Ökonomische Auswirkungen von mehr Privatsphäre im Internet

Bernd Skiera, Goethe-Universität Frankfurt

Die Online-Werbebranche ist sicherlich eine der Branchen, die am stärksten von der Europäischen Datenschutz-Grundverordnung betroffen sind. Doch wie groß sind die ökonomischen Auswirkungen wirklich? Betriebswirtschaftliche Forschung hilft beim Beantworten dieser Frage.

Die Online-Werbebranche ist heute eine High-Tech Branche, die Algorithmen gestützt personalisierte Werbeanzeigen in Echtzeit ausliefert. Ermöglicht wurde dies durch die digitale Welt, die das Sammeln von Daten mit Hilfe von Tracking-Technologien wie Cookies gestattet.

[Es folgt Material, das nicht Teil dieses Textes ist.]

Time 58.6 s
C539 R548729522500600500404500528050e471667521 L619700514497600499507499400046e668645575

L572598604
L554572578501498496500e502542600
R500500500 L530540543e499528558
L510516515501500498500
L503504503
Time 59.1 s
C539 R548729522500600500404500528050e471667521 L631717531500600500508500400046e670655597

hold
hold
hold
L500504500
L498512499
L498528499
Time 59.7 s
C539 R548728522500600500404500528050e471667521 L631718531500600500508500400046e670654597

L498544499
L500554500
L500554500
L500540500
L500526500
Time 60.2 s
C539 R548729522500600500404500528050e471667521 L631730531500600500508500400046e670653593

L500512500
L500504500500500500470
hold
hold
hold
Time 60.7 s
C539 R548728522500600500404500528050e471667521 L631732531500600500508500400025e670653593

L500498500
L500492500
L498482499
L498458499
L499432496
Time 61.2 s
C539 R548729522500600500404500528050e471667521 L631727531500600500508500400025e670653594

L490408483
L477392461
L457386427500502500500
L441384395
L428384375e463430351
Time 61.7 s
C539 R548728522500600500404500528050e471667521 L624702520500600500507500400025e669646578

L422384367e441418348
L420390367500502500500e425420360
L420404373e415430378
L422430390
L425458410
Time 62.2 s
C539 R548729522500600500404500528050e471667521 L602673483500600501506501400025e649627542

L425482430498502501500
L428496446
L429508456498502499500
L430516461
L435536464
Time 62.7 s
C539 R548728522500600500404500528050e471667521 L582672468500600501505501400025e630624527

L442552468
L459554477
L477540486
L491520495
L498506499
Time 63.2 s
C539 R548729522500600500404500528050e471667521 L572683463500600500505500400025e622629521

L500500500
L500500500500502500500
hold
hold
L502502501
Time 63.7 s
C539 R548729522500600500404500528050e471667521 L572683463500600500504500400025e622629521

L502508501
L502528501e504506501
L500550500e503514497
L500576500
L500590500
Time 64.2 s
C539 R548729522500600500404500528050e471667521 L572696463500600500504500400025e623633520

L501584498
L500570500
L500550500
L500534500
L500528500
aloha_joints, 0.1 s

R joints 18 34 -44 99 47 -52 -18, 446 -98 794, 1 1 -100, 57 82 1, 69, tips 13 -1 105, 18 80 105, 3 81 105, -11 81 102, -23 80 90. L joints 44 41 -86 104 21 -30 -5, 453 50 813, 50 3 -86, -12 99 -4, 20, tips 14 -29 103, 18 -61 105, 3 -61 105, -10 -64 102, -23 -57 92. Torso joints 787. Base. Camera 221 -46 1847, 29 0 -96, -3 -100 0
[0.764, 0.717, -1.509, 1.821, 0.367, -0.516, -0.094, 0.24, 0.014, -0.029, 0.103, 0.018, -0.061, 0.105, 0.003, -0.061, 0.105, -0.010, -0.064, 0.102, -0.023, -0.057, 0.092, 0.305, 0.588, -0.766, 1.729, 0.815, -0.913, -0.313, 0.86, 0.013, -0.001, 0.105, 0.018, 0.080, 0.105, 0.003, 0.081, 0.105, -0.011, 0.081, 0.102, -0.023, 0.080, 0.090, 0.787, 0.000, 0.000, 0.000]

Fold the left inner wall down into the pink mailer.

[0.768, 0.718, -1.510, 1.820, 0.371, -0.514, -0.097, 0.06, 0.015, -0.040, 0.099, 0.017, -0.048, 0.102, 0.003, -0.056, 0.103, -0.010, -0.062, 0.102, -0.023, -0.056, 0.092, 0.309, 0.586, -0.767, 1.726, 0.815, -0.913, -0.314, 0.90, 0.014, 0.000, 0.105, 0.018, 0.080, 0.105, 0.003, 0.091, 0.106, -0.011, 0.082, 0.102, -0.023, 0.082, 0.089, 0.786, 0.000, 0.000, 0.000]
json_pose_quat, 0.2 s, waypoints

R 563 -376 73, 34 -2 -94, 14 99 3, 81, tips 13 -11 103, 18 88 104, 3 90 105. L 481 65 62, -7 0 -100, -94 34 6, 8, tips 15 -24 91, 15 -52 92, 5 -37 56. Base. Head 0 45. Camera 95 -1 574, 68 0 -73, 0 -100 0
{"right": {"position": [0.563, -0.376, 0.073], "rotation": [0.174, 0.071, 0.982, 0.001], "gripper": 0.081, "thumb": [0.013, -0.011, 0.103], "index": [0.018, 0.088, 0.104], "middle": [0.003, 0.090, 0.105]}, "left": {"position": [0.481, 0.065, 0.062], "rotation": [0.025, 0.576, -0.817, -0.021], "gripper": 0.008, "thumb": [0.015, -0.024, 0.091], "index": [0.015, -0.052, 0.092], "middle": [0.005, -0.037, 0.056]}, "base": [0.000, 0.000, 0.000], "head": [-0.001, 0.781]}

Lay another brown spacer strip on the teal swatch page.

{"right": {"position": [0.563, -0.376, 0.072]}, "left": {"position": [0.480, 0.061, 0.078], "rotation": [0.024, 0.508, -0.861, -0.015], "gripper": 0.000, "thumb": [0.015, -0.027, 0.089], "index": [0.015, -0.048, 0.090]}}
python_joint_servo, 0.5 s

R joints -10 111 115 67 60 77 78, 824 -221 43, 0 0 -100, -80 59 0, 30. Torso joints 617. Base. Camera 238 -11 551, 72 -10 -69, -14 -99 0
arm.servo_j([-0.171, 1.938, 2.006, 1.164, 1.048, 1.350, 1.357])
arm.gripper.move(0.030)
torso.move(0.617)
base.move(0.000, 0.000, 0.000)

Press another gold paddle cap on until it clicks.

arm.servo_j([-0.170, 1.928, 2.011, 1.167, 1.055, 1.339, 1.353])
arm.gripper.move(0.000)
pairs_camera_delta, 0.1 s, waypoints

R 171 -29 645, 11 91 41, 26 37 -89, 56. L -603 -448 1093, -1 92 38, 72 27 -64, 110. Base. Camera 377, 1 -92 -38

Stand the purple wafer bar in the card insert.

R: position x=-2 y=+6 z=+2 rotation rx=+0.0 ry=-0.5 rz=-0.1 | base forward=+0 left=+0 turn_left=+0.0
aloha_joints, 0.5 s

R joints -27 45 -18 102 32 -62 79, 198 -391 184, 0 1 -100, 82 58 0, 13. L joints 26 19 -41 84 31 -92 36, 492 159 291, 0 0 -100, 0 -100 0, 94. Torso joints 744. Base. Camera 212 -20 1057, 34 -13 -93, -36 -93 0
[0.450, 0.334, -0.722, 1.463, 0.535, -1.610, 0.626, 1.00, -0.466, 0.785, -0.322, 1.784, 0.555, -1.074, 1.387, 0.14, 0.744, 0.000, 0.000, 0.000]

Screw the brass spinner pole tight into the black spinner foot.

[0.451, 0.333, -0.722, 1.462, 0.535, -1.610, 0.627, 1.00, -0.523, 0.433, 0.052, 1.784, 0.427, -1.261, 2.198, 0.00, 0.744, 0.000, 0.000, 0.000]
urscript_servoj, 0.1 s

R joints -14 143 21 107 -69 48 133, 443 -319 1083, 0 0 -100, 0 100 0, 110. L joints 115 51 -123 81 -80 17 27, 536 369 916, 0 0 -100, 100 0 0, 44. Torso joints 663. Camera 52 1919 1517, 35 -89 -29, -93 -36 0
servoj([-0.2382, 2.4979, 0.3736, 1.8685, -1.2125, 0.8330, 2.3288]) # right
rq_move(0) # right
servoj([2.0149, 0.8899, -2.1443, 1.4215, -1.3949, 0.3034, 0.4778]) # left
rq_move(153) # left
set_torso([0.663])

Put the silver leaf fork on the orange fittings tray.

Der Gesetzgeber hat mit der EU-Datenschutz-Grundverordnung das Sammeln und Auswerten von personenbezogenen Daten erschwert und damit der Privatsphäre der Nutzerinnen und Nutzer höheren Stellenwert gegeben.

Die zentrale Frage für Unternehmen ist, wie groß die damit verbundenen Auswirkungen für die Publisher, also die Webseiten sind, die Werbeplätze im Internet anbieten. Werbetreibende nutzen Daten über Nutzerinnen und Nutzer, um Streuverluste bei der Werbung zu vermeiden. Weniger Streuverluste führen zu einer höheren Zahlungsbereitschaft der Werbetreibenden und damit auch zu höheren Preisen für Werbung.

Im Umkehrschluss sollten also weniger Daten auch niedrigere Preise hervorrufen. Tabelle 1 vergleicht die Ergebnisse der dazu bislang vorliegenden Studien. In einer Studie fallen die Preise nur um 8%, in den beiden anderen Studien aber um 39% und 52%. Publisher haben also mit weniger Daten ein nennenswertes Problem.

Tabelle: Einfluss von weniger Daten (hier Cookies) auf die Preise von Werbeanzeigen im Internet

Studie

Marotta, Abhishek, Acqiusti (2019)

Johnson, Shriver, Du (2020)

Laub, Miller, Skiera (2021)

Datengrundlage

~ 2 Mio. Werbeeinblendungen in den USA

~ 62 Mio. Werbeeinblendungen in den USA

~ 42 Mio. Werbeeinblendungen in Europa

Abhängige Variable

Preis pro Werbeanzeige

Preis pro Werbeanzeige

Preis pro Werbeanzeige

Wert von Tracking

Preisreduktion ohne Tracking: 8%

Preisreduktion ohne
 Tracking: ~52%

Preisreduktion ohne Tracking: ~ 39%

 

Konsumentinnen und Konsumenten haben aber vermutlich auch ein Problem. Warum? Die Publisher müssen auf solche erheblichen Preiseinbrüche natürlich reagieren. Eine Möglichkeit bestände darin, die bisher über Werbeeinkünfte finanzierten Angebote im Internet einzustellen und auf Bezahlangebote auszuweichen. Konsumentinnen und Konsumenten würden also die kostenfreien Angebote im Internet nicht mehr mit ihren Daten und ihrer Aufmerksamkeit für Werbung bezahlen, sondern kostenpflichtige Angebote wahrnehmen müssen, dafür aber keine Daten über sich Preis geben. Ist das besser? Das hängt letztlich von der Präferenz jedes Einzelnen ab. Beides ist aber nicht möglich: Ein Preis von Null und keine Werbung oder das Zurverfügungstellen von Daten. Das wird kein Publisher überleben können. Denkbar wäre, dass gerade einkommensschwache Konsumentinnen und Konsumenten lieber mit ihren Daten als mit ihrem Geld bezahlen. Bei Bezahlangeboten würden diese möglicherweise von hochwertigen Angeboten von Publishern ausgeschlossen werden. Fake-News-Anbieter könnten diese Lücken füllen und spätestens dann entwickelt sich das dann auch zu einem gesellschaftlichen Problem.

Bernd Skiera, Goethe-Universität Frankfurt am Main

 

Quellenangaben:

Johnson, Garrett A., Scott K. Shriver, and Shaoyin Du (2020), „Consumer Privacy Choice in Online Advertising: Who Opts Out and at What Cost to Industry?“, Marketing Science, 39 (1), 33–51.

Laub, Rene, Klaus M. Miller, und Bernd Skiera (2021), „The Value of User-Tracking for Publishers“, Arbeitspapier, Goethe-Universität Frankfurt am Main.

Marotta, Veronica, Vibhanshu Abhishek, und Alessandro Acquisti (2019), „Online Tracking and Publishers’ Revenues: An Empirical Analysis“, Arbeitspapier, University of Minnesota, Minneapolis.